Altered configuration #5 (trying the same with the original VLAN index 2 and an explicit option vid '500' to set the VID separately; also removing the enable_vlan4k option from the switch settings):

config device
        option name 'eth0.500'
        option macaddr 'xx:xx:xx:xx:xx:xx'

config interface 'wan'
        option device 'eth0.500'
        option proto 'dhcp'

config interface 'wan6'
        option device 'eth0.500'
        option proto 'dhcpv6'

config switch
        option name 'switch1'
        option reset '1'
        option enable_vlan '1'

config switch_vlan
        option device 'switch1'
        option vlan '2'
        option vid '500'
        option ports '0t 6t'

The above does not work – eth0.500 does not get an IP address from the tagged VLAN provided by the uplink switch. Also, swconfig dev switch1 show gives no indication of the 802.1Q VLAN ID 500 having been configured:

VLAN 1:
        info: VLAN 1: Ports: '12346t', members=005e, untag=001e, fid=0
        ports: 1 2 3 4 6t 
VLAN 2:
        info: VLAN 2: Ports: '0t6t', members=0041, untag=0000, fid=0
        ports: 0t 6t 

I tried lower VID numbers as well, such as option vid '10' (configuring the upstream switch port with a matching tagged VLAN) just to see if the 802.1Q ID range itself is somehow limited in the non-vlan4k mode – but no dice; the explicit option vid setting does not seem to have effect on this switch/router.

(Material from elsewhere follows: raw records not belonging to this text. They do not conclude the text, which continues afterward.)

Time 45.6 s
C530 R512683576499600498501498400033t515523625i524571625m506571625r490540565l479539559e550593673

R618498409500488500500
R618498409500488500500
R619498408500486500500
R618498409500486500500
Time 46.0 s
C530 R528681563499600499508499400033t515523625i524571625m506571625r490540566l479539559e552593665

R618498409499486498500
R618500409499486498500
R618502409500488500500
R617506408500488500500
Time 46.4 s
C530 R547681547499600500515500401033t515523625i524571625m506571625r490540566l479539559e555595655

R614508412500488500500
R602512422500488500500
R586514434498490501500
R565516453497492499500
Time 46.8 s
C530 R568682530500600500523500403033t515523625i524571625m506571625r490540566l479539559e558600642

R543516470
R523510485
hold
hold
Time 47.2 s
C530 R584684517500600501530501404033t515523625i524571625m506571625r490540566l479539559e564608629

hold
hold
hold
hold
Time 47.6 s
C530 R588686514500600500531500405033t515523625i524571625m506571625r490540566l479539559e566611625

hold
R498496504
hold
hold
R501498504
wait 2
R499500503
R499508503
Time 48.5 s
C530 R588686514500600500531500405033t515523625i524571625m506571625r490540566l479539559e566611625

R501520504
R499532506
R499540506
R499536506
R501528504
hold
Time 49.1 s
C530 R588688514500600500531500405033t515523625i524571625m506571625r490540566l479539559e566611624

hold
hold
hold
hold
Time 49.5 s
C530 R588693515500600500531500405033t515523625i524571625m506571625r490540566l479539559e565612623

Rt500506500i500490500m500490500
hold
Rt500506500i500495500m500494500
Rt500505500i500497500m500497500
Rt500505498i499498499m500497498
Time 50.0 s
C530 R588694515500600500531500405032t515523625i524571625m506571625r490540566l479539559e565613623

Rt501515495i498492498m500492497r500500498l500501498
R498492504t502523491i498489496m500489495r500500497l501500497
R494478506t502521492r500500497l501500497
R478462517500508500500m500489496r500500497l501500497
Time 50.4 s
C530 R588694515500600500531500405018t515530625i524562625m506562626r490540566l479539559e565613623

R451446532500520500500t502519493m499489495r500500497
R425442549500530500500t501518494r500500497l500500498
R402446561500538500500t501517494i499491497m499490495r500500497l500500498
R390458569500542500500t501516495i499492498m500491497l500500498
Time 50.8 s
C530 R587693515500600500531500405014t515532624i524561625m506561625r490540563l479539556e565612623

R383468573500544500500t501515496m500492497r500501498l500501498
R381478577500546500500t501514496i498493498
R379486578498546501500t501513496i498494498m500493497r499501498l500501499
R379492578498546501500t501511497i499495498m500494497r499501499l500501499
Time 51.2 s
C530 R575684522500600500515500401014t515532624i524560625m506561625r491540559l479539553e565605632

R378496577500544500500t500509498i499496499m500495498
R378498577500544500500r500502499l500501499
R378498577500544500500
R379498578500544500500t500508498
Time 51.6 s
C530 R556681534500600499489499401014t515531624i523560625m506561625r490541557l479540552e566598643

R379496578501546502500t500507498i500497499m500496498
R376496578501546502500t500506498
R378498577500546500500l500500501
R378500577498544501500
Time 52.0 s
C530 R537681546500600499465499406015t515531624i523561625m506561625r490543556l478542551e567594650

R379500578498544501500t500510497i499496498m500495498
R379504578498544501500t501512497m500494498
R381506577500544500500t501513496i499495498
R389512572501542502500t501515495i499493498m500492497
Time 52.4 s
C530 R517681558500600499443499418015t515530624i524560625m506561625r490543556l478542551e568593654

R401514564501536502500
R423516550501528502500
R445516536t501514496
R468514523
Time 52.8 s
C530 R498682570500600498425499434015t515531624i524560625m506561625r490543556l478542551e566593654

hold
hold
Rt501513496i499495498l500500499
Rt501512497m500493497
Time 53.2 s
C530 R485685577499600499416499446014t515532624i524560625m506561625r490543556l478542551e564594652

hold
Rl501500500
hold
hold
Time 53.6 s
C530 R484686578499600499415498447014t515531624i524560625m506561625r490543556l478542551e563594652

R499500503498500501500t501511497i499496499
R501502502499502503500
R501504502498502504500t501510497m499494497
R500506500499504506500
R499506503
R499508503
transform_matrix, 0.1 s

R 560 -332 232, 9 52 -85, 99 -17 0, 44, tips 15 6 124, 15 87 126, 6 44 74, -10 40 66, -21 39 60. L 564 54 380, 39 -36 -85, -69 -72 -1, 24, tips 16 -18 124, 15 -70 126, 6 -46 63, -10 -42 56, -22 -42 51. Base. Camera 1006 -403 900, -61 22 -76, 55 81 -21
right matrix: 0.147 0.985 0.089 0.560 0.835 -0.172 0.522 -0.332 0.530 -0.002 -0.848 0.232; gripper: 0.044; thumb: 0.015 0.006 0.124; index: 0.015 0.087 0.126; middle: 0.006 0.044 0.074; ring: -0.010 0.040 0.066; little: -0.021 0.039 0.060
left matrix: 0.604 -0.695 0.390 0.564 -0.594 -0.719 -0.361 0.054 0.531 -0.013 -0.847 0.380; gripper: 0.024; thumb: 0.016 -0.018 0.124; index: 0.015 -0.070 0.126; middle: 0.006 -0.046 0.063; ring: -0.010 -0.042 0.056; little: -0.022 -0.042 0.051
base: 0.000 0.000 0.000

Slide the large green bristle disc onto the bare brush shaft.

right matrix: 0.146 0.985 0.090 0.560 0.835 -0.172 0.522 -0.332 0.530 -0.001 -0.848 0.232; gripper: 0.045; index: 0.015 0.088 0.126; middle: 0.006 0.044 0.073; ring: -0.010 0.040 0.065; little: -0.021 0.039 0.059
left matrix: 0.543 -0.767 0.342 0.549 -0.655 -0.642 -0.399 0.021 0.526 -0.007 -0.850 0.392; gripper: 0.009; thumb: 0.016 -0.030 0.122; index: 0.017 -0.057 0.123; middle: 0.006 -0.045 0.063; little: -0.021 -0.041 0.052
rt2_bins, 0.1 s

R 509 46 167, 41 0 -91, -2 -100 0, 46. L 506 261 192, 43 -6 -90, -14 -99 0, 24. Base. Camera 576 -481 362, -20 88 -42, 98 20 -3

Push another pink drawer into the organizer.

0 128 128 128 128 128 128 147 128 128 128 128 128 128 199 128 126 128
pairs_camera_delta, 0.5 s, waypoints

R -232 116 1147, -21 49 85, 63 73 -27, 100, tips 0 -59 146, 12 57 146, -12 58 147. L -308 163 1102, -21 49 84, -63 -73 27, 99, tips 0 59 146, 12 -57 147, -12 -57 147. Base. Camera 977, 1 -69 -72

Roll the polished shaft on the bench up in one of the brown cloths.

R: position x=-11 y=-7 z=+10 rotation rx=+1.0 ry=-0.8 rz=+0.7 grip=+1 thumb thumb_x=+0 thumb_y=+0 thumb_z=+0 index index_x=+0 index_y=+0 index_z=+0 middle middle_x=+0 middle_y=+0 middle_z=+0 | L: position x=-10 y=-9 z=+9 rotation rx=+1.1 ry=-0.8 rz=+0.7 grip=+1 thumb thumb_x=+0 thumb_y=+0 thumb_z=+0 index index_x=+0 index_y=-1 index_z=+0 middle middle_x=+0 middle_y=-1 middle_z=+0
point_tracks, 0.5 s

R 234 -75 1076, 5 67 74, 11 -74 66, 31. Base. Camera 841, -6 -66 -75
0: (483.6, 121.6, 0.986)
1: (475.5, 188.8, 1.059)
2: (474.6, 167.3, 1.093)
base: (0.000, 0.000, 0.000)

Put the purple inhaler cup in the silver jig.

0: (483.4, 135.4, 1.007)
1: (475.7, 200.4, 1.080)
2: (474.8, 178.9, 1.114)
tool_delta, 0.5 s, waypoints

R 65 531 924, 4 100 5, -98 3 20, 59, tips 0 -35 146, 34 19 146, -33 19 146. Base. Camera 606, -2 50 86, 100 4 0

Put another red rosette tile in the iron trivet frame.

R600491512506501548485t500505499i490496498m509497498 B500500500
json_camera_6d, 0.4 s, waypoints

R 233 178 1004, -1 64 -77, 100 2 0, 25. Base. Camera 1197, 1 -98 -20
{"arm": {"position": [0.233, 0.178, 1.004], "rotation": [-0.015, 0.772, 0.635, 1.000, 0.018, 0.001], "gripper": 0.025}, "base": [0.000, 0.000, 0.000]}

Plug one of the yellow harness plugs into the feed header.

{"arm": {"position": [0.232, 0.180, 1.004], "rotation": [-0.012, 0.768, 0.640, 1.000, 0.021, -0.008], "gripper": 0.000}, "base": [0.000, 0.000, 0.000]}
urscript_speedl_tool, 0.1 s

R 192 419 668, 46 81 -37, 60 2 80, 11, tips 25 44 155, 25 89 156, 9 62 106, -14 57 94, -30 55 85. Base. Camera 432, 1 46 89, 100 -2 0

Maybe there’s something wrong with the above simple option vid line but whatever it is, I cannot figure it out.

It is fortunate that enable_vlan4k unlocks access to 802.1Q VLAN IDs above 31 via the implicit option vlan 'x' VID setting mechanism, though, since otherwise it seems I could not have used higher-numbered 802.1Q VLAN IDs on this device at all.

So now you can probably see why I was curious about the swconfig architecture and the logic behind this whole thing.

Previously, I’ve only used OpenWrt on routers whose switch configuration is already DSA-based and where option vlan '1050' (in the bridge-vlan sections) configures a 802.1Q VLAN 1050 straight away with no extra configuration gymnastics needed on top of that. This TP-Link was a bit older gear, though, and got me wondering, especially as the default config does not include the required enable_vlan4k (so I only found out about it accidentally), and enable_vlan4k is not listed or documented among the available switch configuration options in the Wiki.

@znark, I saw this linked in another thread - hope this helps and clears confusion on what the value means:

@lleachii wrote:

Thanks, but as you can see from the non-working examples above, I am not (explicitly) setting or trying to set the PVID value, I am setting the VID / 802.1Q VLAN ID for the VLAN (which, as noted in the comment you quote, typically implicitly also sets the PVID for ingress tagging if the port is an “access port” (member of a VLAN in untagged mode), but the non-working example above with the VLAN ID 500 concerned tagged traffic on a trunk port (0t). The port (0t) in that example is not set up for untagged traffic at all, so PVID should be of no concern.)

I have been working with VLANs and managed switches for quite some time. Maybe there’s some confusion, but it is not necessarily totally at my end.